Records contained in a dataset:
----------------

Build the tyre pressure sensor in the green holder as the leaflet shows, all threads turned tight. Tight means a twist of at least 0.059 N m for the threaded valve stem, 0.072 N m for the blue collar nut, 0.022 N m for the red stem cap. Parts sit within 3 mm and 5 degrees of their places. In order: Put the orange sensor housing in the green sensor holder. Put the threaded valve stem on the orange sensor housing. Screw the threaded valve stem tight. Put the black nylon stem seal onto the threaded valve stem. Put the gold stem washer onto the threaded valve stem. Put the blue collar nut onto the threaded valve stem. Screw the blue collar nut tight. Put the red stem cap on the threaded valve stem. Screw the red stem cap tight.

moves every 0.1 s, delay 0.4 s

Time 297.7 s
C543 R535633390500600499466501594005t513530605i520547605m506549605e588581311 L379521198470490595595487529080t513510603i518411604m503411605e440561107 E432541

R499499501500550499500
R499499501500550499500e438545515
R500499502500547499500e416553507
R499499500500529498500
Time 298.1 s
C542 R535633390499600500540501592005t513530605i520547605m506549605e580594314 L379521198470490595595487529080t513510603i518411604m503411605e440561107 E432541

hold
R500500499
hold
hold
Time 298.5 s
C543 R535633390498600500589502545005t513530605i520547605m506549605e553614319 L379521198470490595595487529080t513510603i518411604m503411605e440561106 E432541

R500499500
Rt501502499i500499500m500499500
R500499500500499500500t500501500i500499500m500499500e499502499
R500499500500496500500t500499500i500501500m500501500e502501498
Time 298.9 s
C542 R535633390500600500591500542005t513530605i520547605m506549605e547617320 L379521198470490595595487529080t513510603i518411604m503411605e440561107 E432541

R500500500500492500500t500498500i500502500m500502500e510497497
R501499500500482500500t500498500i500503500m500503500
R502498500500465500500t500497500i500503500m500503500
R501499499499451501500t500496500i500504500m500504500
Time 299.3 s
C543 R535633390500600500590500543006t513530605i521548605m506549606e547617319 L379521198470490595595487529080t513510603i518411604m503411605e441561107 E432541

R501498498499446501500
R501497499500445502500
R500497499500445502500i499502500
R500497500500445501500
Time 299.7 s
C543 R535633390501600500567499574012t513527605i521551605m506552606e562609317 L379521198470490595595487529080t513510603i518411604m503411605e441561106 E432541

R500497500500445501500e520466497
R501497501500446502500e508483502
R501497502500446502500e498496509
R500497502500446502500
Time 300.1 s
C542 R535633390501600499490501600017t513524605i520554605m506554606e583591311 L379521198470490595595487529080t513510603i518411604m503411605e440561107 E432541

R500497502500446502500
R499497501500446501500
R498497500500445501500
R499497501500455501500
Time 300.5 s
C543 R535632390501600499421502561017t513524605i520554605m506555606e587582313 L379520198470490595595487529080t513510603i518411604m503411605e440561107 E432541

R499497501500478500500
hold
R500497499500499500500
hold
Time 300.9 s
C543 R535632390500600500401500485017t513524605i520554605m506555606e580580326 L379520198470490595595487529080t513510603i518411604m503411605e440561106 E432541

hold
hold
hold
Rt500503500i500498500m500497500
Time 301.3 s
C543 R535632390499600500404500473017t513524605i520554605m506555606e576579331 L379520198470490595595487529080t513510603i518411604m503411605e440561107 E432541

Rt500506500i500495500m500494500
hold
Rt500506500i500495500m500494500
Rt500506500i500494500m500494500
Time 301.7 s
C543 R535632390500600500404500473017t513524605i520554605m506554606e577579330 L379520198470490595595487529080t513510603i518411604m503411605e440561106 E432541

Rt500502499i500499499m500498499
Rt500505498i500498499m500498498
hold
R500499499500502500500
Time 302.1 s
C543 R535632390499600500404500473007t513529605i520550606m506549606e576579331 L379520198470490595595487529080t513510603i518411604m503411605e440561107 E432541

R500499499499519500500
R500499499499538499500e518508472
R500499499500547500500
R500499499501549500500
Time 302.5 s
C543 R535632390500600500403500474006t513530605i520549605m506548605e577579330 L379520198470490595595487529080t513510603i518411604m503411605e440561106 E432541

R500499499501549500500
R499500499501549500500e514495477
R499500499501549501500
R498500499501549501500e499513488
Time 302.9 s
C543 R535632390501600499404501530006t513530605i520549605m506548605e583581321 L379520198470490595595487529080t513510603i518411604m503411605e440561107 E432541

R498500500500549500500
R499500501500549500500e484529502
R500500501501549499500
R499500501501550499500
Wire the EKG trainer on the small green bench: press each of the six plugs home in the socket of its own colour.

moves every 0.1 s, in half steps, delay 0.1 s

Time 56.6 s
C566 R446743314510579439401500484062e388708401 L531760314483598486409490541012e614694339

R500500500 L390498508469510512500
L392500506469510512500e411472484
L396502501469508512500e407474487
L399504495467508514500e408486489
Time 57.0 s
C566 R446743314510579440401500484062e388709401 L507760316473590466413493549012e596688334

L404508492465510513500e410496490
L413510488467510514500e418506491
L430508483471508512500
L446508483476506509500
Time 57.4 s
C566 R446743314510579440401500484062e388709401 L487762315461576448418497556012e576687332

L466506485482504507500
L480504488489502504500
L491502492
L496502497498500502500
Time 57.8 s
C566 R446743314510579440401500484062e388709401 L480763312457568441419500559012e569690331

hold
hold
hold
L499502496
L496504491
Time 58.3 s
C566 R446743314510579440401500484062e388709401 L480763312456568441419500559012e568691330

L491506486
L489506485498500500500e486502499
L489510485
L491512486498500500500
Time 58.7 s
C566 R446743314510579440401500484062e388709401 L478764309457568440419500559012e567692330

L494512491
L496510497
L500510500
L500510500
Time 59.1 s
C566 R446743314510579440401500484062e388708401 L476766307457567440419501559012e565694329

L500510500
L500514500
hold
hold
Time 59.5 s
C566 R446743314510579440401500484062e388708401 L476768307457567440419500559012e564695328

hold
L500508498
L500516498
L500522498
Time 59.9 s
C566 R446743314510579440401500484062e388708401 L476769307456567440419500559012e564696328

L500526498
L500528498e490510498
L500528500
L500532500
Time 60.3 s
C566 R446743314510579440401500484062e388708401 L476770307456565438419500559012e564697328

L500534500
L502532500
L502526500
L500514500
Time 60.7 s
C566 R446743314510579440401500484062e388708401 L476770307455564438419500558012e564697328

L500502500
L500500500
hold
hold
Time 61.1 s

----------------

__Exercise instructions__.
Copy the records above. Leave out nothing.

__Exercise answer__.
Build the tyre pressure sensor in the green holder as the leaflet shows, all threads turned tight. Tight means a twist of at least 0.059 N m for the threaded valve stem, 0.072 N m for the blue collar nut, 0.022 N m for the red stem cap. Parts sit within 3 mm and 5 degrees of their places. In order: Put the orange sensor housing in the green sensor holder. Put the threaded valve stem on the orange sensor housing. Screw the threaded valve stem tight. Put the black nylon stem seal onto the threaded valve stem. Put the gold stem washer onto the threaded valve stem. Put the blue collar nut onto the threaded valve stem. Screw the blue collar nut tight. Put the red stem cap on the threaded valve stem. Screw the red stem cap tight.

moves every 0.1 s, delay 0.4 s

Time 297.7 s
C543 R535633390500600499466501594005t513530605i520547605m506549605e588581311 L379521198470490595595487529080t513510603i518411604m503411605e440561107 E432541

R499499501500550499500
R499499501500550499500e438545515
R500499502500547499500e416553507
R499499500500529498500
Time 298.1 s
C542 R535633390499600500540501592005t513530605i520547605m506549605e580594314 L379521198470490595595487529080t513510603i518411604m503411605e440561107 E432541

hold
R500500499
hold
hold
Time 298.5 s
C543 R535633390498600500589502545005t513530605i520547605m506549605e553614319 L379521198470490595595487529080t513510603i518411604m503411605e440561106 E432541

R500499500
Rt501502499i500499500m500499500
R500499500500499500500t500501500i500499500m500499500e499502499
R500499500500496500500t500499500i500501500m500501500e502501498
Time 298.9 s
C542 R535633390500600500591500542005t513530605i520547605m506549605e547617320 L379521198470490595595487529080t513510603i518411604m503411605e440561107 E432541

R500500500500492500500t500498500i500502500m500502500e510497497
R501499500500482500500t500498500i500503500m500503500
R502498500500465500500t500497500i500503500m500503500
R501499499499451501500t500496500i500504500m500504500
Time 299.3 s
C543 R535633390500600500590500543006t513530605i521548605m506549606e547617319 L379521198470490595595487529080t513510603i518411604m503411605e441561107 E432541

R501498498499446501500
R501497499500445502500
R500497499500445502500i499502500
R500497500500445501500
Time 299.7 s
C543 R535633390501600500567499574012t513527605i521551605m506552606e562609317 L379521198470490595595487529080t513510603i518411604m503411605e441561106 E432541

R500497500500445501500e520466497
R501497501500446502500e508483502
R501497502500446502500e498496509
R500497502500446502500
Time 300.1 s
C542 R535633390501600499490501600017t513524605i520554605m506554606e583591311 L379521198470490595595487529080t513510603i518411604m503411605e440561107 E432541

R500497502500446502500
R499497501500446501500
R498497500500445501500
R499497501500455501500
Time 300.5 s
C543 R535632390501600499421502561017t513524605i520554605m506555606e587582313 L379520198470490595595487529080t513510603i518411604m503411605e440561107 E432541

R499497501500478500500
hold
R500497499500499500500
hold
Time 300.9 s
C543 R535632390500600500401500485017t513524605i520554605m506555606e580580326 L379520198470490595595487529080t513510603i518411604m503411605e440561106 E432541

hold
hold
hold
Rt500503500i500498500m500497500
Time 301.3 s
C543 R535632390499600500404500473017t513524605i520554605m506555606e576579331 L379520198470490595595487529080t513510603i518411604m503411605e440561107 E432541

Rt500506500i500495500m500494500
hold
Rt500506500i500495500m500494500
Rt500506500i500494500m500494500
Time 301.7 s
C543 R535632390500600500404500473017t513524605i520554605m506554606e577579330 L379520198470490595595487529080t513510603i518411604m503411605e440561106 E432541

Rt500502499i500499499m500498499
Rt500505498i500498499m500498498
hold
R500499499500502500500
Time 302.1 s
C543 R535632390499600500404500473007t513529605i520550606m506549606e576579331 L379520198470490595595487529080t513510603i518411604m503411605e440561107 E432541

R500499499499519500500
R500499499499538499500e518508472
R500499499500547500500
R500499499501549500500
Time 302.5 s
C543 R535632390500600500403500474006t513530605i520549605m506548605e577579330 L379520198470490595595487529080t513510603i518411604m503411605e440561106 E432541

R500499499501549500500
R499500499501549500500e514495477
R499500499501549501500
R498500499501549501500e499513488
Time 302.9 s
C543 R535632390501600499404501530006t513530605i520549605m506548605e583581321 L379520198470490595595487529080t513510603i518411604m503411605e440561107 E432541

R498500500500549500500
R499500501500549500500e484529502
R500500501501549499500
R499500501501550499500
Wire the EKG trainer on the small green bench: press each of the six plugs home in the socket of its own colour.

moves every 0.1 s, in half steps, delay 0.1 s

Time 56.6 s
C566 R446743314510579439401500484062e388708401 L531760314483598486409490541012e614694339

R500500500 L390498508469510512500
L392500506469510512500e411472484
L396502501469508512500e407474487
L399504495467508514500e408486489
Time 57.0 s
C566 R446743314510579440401500484062e388709401 L507760316473590466413493549012e596688334

L404508492465510513500e410496490
L413510488467510514500e418506491
L430508483471508512500
L446508483476506509500
Time 57.4 s
C566 R446743314510579440401500484062e388709401 L487762315461576448418497556012e576687332

L466506485482504507500
L480504488489502504500
L491502492
L496502497498500502500
Time 57.8 s
C566 R446743314510579440401500484062e388709401 L480763312457568441419500559012e569690331

hold
hold
hold
L499502496
L496504491
Time 58.3 s
C566 R446743314510579440401500484062e388709401 L480763312456568441419500559012e568691330

L491506486
L489506485498500500500e486502499
L489510485
L491512486498500500500
Time 58.7 s
C566 R446743314510579440401500484062e388709401 L478764309457568440419500559012e567692330

L494512491
L496510497
L500510500
L500510500
Time 59.1 s
C566 R446743314510579440401500484062e388708401 L476766307457567440419501559012e565694329

L500510500
L500514500
hold
hold
Time 59.5 s
C566 R446743314510579440401500484062e388708401 L476768307457567440419500559012e564695328

hold
L500508498
L500516498
L500522498
Time 59.9 s
C566 R446743314510579440401500484062e388708401 L476769307456567440419500559012e564696328

L500526498
L500528498e490510498
L500528500
L500532500
Time 60.3 s
C566 R446743314510579440401500484062e388708401 L476770307456565438419500559012e564697328

L500534500
L502532500
L502526500
L500514500
Time 60.7 s
C566 R446743314510579440401500484062e388708401 L476770307455564438419500558012e564697328

L500502500
L500500500
hold
hold
Time 61.1 s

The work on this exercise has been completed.